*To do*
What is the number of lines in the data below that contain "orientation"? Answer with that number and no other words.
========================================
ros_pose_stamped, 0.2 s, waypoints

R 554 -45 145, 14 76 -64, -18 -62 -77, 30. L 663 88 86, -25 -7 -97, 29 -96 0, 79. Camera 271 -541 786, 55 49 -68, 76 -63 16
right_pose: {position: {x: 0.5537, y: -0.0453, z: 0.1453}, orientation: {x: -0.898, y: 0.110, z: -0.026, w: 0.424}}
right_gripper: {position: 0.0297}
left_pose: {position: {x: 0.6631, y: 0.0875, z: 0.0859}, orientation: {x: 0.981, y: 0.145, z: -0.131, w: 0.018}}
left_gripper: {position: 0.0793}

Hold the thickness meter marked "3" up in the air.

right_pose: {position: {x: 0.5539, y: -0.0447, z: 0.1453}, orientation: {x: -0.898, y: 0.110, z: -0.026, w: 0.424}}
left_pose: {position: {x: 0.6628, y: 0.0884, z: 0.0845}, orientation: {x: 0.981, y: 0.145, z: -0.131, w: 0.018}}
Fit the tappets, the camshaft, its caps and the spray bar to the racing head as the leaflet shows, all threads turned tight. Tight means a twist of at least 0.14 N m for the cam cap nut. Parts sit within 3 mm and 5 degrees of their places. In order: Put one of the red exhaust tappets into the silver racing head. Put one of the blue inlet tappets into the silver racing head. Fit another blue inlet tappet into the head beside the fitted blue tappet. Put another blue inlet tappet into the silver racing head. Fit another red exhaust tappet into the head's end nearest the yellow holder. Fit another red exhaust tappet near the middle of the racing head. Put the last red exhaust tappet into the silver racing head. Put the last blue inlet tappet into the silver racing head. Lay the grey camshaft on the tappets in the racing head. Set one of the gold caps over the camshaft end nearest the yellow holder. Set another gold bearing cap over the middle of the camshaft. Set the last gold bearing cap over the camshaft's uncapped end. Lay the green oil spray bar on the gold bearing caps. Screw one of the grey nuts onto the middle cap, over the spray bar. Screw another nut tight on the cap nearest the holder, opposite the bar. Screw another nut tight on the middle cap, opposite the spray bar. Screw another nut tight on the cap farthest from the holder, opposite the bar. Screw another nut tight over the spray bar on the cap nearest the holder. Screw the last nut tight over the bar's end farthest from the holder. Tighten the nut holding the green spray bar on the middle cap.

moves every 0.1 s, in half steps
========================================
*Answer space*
4